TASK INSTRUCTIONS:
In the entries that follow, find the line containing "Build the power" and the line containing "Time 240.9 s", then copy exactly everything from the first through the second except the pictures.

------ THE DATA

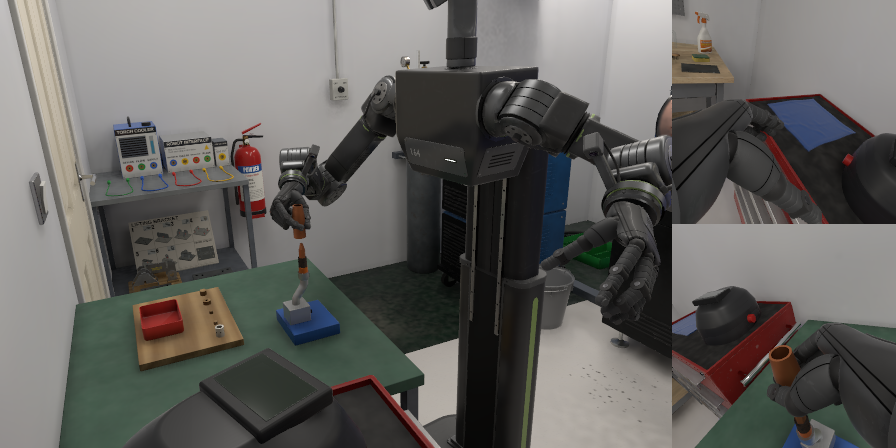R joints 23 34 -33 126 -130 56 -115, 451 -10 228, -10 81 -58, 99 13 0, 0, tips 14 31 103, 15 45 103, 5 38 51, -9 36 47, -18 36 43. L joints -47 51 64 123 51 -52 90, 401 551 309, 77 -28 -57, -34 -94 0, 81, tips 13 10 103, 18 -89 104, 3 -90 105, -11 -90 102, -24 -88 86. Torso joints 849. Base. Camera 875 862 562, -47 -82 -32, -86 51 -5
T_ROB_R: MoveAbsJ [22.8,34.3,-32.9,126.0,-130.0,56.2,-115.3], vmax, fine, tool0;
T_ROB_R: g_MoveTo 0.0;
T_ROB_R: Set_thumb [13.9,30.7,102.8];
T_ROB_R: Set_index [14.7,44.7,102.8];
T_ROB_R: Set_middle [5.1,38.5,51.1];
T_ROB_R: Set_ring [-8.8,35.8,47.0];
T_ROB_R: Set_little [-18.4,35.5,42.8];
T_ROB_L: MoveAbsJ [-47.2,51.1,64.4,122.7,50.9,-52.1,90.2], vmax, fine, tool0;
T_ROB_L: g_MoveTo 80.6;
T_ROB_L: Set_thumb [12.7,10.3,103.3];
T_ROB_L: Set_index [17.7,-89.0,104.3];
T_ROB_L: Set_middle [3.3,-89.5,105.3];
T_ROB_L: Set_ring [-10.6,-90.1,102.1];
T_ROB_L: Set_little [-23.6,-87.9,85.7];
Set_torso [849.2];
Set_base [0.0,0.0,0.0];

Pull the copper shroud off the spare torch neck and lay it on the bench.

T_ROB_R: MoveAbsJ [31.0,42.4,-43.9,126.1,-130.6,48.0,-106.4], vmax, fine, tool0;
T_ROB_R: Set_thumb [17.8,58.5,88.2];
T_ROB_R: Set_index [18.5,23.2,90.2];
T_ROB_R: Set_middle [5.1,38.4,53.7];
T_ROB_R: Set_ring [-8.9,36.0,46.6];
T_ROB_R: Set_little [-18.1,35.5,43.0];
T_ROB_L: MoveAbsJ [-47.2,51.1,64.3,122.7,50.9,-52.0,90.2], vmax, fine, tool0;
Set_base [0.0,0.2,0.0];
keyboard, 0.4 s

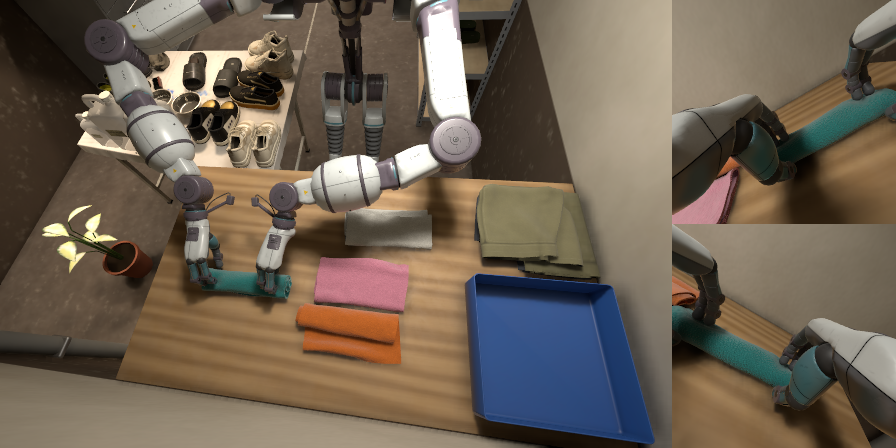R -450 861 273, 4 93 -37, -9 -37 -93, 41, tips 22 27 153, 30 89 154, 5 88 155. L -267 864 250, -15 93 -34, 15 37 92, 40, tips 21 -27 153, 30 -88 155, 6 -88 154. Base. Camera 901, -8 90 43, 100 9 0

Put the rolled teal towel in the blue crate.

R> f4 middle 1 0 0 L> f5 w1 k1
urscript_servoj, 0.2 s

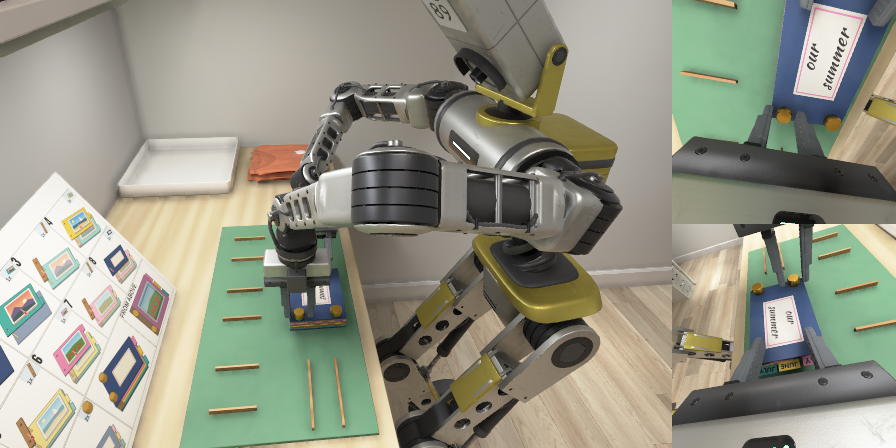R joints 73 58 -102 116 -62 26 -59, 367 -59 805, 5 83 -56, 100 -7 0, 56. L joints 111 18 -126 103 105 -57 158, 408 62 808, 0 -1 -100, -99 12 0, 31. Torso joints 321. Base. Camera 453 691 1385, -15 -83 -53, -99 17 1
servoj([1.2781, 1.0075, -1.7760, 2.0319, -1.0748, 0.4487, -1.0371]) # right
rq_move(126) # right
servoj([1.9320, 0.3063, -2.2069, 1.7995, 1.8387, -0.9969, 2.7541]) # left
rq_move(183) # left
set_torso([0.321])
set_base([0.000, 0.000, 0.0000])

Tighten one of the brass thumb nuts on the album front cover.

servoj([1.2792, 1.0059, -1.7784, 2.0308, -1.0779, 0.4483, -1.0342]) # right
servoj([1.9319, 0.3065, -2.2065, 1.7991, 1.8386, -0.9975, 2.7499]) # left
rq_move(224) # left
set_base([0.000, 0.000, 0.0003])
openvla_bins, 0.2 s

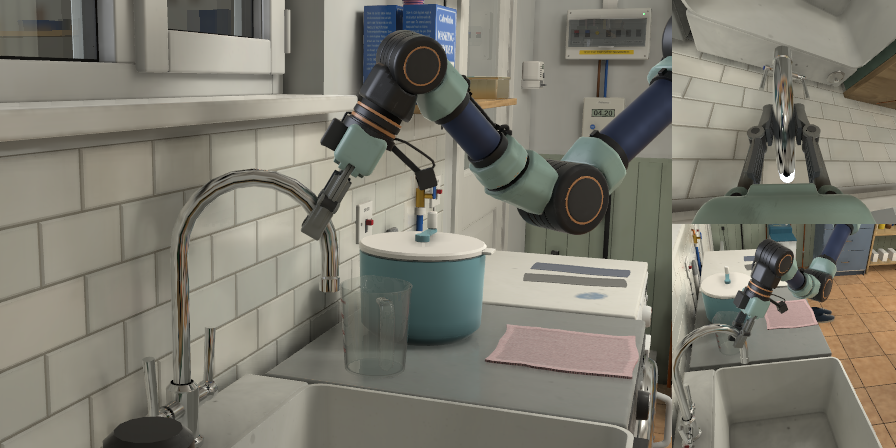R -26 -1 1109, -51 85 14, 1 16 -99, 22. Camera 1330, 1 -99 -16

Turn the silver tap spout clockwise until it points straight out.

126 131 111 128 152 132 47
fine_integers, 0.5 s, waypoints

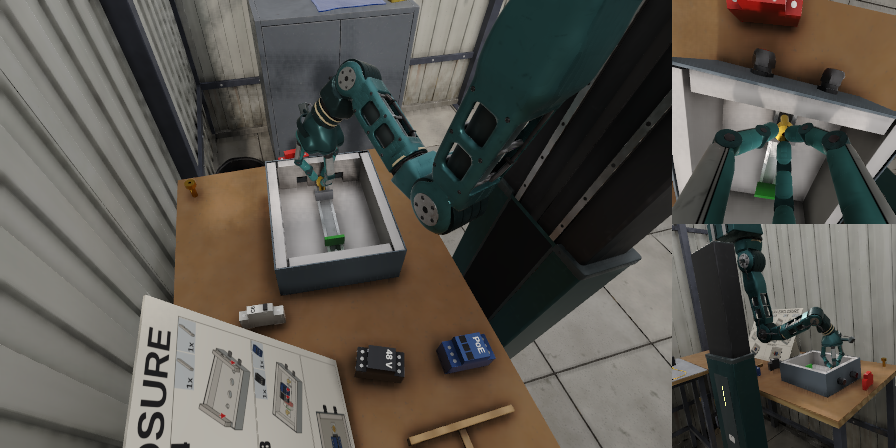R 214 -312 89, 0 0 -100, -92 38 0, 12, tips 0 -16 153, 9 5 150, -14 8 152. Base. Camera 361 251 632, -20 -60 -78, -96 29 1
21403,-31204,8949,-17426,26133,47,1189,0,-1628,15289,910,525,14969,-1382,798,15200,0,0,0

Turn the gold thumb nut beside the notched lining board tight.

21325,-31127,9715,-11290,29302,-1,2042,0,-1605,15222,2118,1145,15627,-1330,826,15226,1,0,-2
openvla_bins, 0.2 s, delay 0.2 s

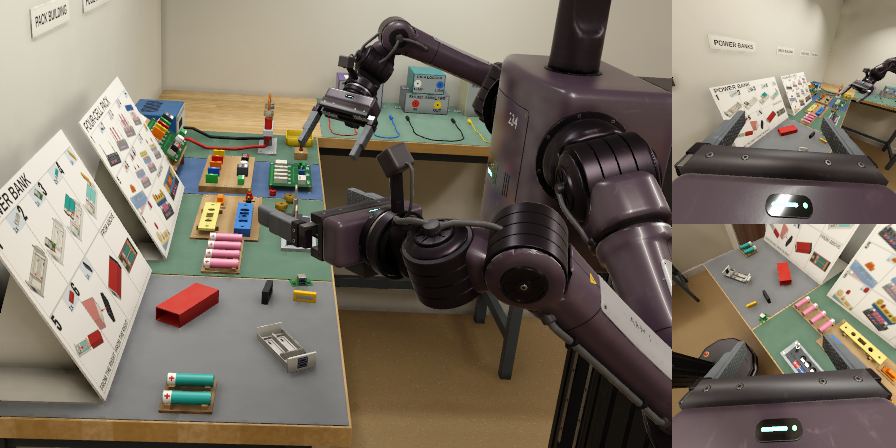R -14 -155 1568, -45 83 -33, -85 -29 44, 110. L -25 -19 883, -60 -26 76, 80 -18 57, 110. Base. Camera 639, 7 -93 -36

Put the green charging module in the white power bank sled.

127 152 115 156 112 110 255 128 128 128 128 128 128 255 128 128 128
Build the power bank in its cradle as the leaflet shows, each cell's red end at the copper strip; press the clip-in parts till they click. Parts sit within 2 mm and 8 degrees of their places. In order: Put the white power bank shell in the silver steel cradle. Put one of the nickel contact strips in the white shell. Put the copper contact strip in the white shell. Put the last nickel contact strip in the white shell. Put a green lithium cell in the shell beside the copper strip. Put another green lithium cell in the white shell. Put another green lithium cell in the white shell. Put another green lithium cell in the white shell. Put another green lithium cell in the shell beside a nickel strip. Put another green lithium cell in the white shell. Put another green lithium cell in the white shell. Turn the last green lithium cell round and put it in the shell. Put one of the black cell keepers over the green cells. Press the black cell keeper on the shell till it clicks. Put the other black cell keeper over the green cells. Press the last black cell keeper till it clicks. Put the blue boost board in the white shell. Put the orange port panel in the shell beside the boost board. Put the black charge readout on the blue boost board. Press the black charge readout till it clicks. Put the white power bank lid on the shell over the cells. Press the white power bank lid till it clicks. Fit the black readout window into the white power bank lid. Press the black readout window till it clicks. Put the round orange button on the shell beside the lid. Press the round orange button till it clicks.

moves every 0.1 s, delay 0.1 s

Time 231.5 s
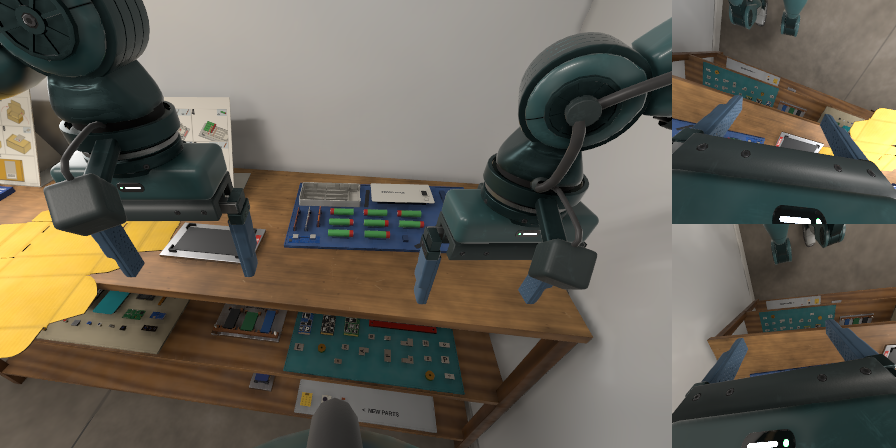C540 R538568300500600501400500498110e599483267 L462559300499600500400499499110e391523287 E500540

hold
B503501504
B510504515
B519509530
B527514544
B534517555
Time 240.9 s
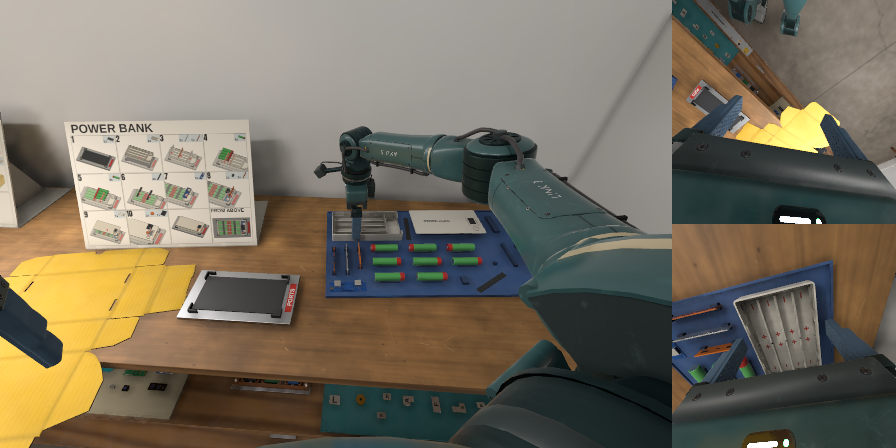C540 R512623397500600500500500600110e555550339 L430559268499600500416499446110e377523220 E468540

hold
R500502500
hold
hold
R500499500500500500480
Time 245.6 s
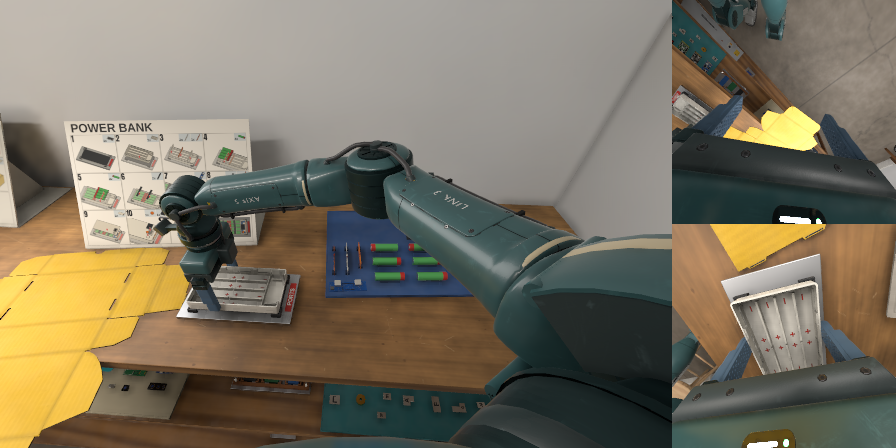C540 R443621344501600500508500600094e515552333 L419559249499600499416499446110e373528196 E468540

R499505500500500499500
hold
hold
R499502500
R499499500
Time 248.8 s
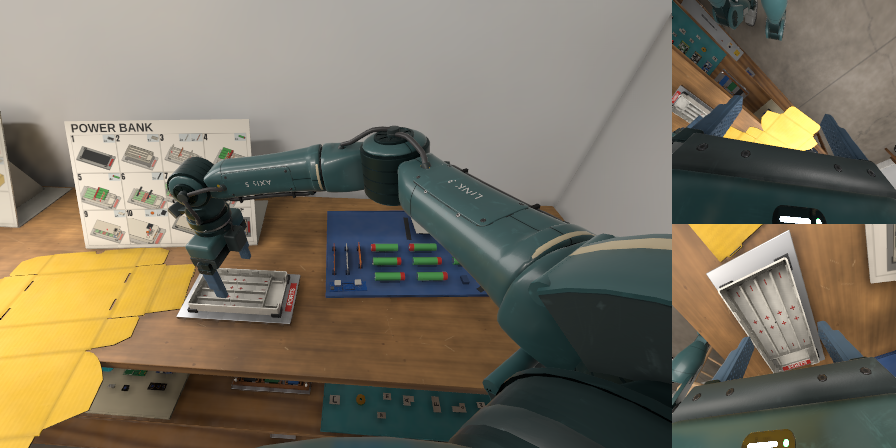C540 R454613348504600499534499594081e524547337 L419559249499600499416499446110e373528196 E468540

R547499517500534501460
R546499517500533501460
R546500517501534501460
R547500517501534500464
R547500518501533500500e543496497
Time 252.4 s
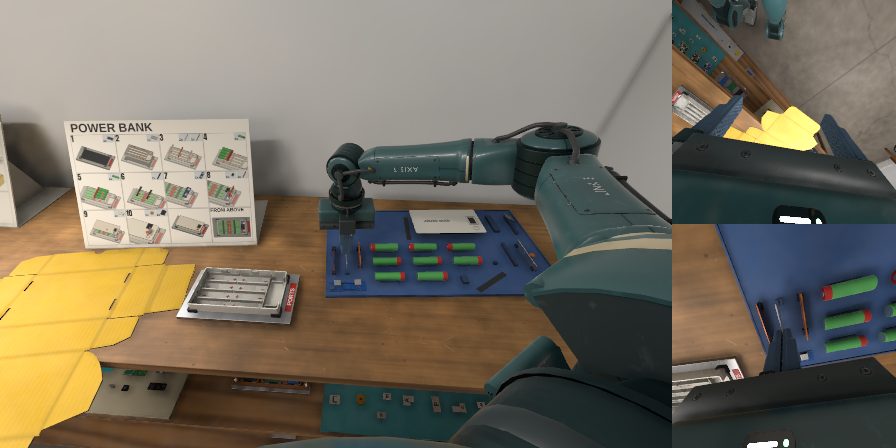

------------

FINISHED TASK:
Build the power bank in its cradle as the leaflet shows, each cell's red end at the copper strip; press the clip-in parts till they click. Parts sit within 2 mm and 8 degrees of their places. In order: Put the white power bank shell in the silver steel cradle. Put one of the nickel contact strips in the white shell. Put the copper contact strip in the white shell. Put the last nickel contact strip in the white shell. Put a green lithium cell in the shell beside the copper strip. Put another green lithium cell in the white shell. Put another green lithium cell in the white shell. Put another green lithium cell in the white shell. Put another green lithium cell in the shell beside a nickel strip. Put another green lithium cell in the white shell. Put another green lithium cell in the white shell. Turn the last green lithium cell round and put it in the shell. Put one of the black cell keepers over the green cells. Press the black cell keeper on the shell till it clicks. Put the other black cell keeper over the green cells. Press the last black cell keeper till it clicks. Put the blue boost board in the white shell. Put the orange port panel in the shell beside the boost board. Put the black charge readout on the blue boost board. Press the black charge readout till it clicks. Put the white power bank lid on the shell over the cells. Press the white power bank lid till it clicks. Fit the black readout window into the white power bank lid. Press the black readout window till it clicks. Put the round orange button on the shell beside the lid. Press the round orange button till it clicks.

moves every 0.1 s, delay 0.1 s

Time 231.5 s
C540 R538568300500600501400500498110e599483267 L462559300499600500400499499110e391523287 E500540

hold
B503501504
B510504515
B519509530
B527514544
B534517555
Time 240.9 s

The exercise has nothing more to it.